Evidently I'm special! 

The neck is a pretty tight place and a little swelling goes a long way. 

Exaserbating things was the fact that the Tegaderm ate my skin...literally. My skin came off when they removed the tape and the tape has to be removed to remove the needle. 

By the following Friday (Chemo day 2) almost all of the swelling was down, most of the bruising was gone and Julie reminded me to use my Emla cream prior to going in for my infusion.   

Emla is a prescription lidocaine cream. It is heaven in a tube! 

I squirt a blob onto my skin on the top of the port then apply plastic wrap. The plastic keeps the cream from getting absorbed into a bandage or gause pad and numbs the area. It worked like a charm! I didn't even feel the needle when she put it into the port! 

As I mentioned earlier, chemo is a pretty chill event. The nurses are super nice! Each patient has their own TV, Wifi is free and there is a volunteer who gets us beverages and snacks.  The pumps unplug and have a four hour battery runtime which allows us to walk around if we want to and we are free to go to the bathroom whenever we need. 

Most people (myself included) picture chemo with lots of vomiting and horror stories. While vomiting does happen for some patients, it doesn't happen there. It usually takes a couple days for the drugs to work their way into the system. 

People don't vomit the moment the drugs start flowing. 

Most of us sleep or watch TV. Some people can even work and bring laptops. 

I sleep :) 

The order of my infusion is: Steroids, Benedryl, Taxol, Herceptin. 

The steroids give me great energy for the next couple of days but it doesn't kick in right away. The Benadryl is precautionary to keep me from having a reaction to the Taxol. Taxol is the chemo drug and the Herceptin is the Her2 blocker. From when I arrive to when I leave it's approximately four hours. 
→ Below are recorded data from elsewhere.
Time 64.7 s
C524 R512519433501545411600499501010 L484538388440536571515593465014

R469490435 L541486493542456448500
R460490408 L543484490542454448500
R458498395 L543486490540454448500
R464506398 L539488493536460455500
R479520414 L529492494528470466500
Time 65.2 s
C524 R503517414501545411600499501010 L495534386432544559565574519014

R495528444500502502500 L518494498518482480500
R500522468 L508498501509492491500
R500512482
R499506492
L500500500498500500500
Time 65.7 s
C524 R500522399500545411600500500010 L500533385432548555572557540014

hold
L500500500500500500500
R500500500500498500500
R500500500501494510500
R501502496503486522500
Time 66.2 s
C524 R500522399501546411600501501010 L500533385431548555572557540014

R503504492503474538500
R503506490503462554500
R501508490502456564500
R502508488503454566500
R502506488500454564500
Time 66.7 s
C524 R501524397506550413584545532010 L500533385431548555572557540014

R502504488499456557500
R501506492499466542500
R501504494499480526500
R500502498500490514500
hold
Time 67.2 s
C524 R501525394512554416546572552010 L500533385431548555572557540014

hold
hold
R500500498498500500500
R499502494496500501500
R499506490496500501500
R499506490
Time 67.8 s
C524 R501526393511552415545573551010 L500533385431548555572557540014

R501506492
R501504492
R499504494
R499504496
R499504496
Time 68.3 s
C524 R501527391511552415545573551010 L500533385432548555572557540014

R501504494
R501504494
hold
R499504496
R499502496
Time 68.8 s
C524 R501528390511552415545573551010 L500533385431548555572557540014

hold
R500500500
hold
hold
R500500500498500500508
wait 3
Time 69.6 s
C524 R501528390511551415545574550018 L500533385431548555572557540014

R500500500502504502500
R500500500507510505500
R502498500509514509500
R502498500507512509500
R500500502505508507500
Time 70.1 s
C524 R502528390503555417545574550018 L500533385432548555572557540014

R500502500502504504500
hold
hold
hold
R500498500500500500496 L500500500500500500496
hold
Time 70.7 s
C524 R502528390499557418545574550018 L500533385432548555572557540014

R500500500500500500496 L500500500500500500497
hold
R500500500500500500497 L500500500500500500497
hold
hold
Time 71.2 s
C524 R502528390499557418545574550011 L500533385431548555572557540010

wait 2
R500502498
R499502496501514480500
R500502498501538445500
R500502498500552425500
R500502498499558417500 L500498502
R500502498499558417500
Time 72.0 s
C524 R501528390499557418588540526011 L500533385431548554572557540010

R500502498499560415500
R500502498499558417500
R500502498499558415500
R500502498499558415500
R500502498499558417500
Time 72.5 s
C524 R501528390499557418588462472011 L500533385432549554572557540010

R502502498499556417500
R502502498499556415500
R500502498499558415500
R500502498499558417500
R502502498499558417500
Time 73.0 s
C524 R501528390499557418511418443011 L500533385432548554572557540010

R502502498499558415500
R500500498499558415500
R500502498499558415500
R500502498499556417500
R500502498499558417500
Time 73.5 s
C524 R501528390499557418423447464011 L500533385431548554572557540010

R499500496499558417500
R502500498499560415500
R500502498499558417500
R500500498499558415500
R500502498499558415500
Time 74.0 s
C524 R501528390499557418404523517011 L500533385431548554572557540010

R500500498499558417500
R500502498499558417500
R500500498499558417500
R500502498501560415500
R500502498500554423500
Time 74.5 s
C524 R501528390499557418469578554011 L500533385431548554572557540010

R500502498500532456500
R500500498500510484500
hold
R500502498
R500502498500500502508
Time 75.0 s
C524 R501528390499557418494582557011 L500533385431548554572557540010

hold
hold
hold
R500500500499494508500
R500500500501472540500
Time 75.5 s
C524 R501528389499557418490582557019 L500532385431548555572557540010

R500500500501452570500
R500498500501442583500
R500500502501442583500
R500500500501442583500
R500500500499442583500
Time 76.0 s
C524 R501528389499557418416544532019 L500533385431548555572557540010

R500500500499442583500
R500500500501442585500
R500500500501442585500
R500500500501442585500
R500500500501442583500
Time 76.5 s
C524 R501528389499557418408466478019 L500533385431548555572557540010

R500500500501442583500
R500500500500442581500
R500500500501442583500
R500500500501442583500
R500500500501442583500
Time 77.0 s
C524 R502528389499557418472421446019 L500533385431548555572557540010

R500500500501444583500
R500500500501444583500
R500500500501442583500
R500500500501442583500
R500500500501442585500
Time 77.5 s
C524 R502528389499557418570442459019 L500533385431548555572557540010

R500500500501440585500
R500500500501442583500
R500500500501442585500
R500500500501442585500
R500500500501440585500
Usually I fall asleep once the Taxol is started and sleep until the Herceptin is almost finished. 

Glenn drives me to chemo then goes to Wawa and picks up lunch. 

We eat lunch together then I pass out. 

Last week he ran errands while I was sleeping. 

By 3-4pm on Friday I am feeling pretty good and by evening the steroids have me FLYING!!! 

I can clean the house, fold the laundry, finish cakes, bring home the bacon and fry it up in a pan! LOL! 

Unfortunately, sleeping on Friday nights is also an issue. 

That issue is usually gone by 2pm on Sunday. 

Once the steroids wear off, I crash. 

Mondays are tough because my energy is low and the chemo fatigue sets in. 

 I have dubbed Tuesdays "Taxol Tuesday" as that's when the tummy issues start. 

Taxol Tuesday's Breakfast of Champions is coffee, toast, Immodium and Zofran. 

The Taxol creates issues bad enough that I need to take 1/2 and immodium every day but I increase that to a full one on Monday and Tuesday. 

I am blessed that the Zofran is doing it's job and I have not thrown up...yet. 

Each week is different so we'll see. 

The other charming side effect is acid reflux. 

OMGness it's horrible! 

Nexium makes 20 mg mini-capsules. I take one in the morning and one in the evening to combat the heartburn. (Just FYI - if you are undergoing chemo don't add anything unless you check with a pharmacist to make sure you won't have a bad reaction with the chemo drugs). 

I still have my hair. They keep telling me that it's going to fall out. I was going to get it cut then thought, "Why waste the money?" So, it's an unruly mop! 

As I've mentioned previously, I have a love/hate relationship with my hair. Mostly hate. It's been the one constant that has driven me crazy for most of my life. 

I'm ready to not have to deal with it for a while.  

I decided to go to church on Sunday since the mask mandates have been fully lifted. While getting ready I took and shower and had to shave my legs. 

I was so annoyed! 

All I could think of was, "Can we hurry up the hairloss thing?"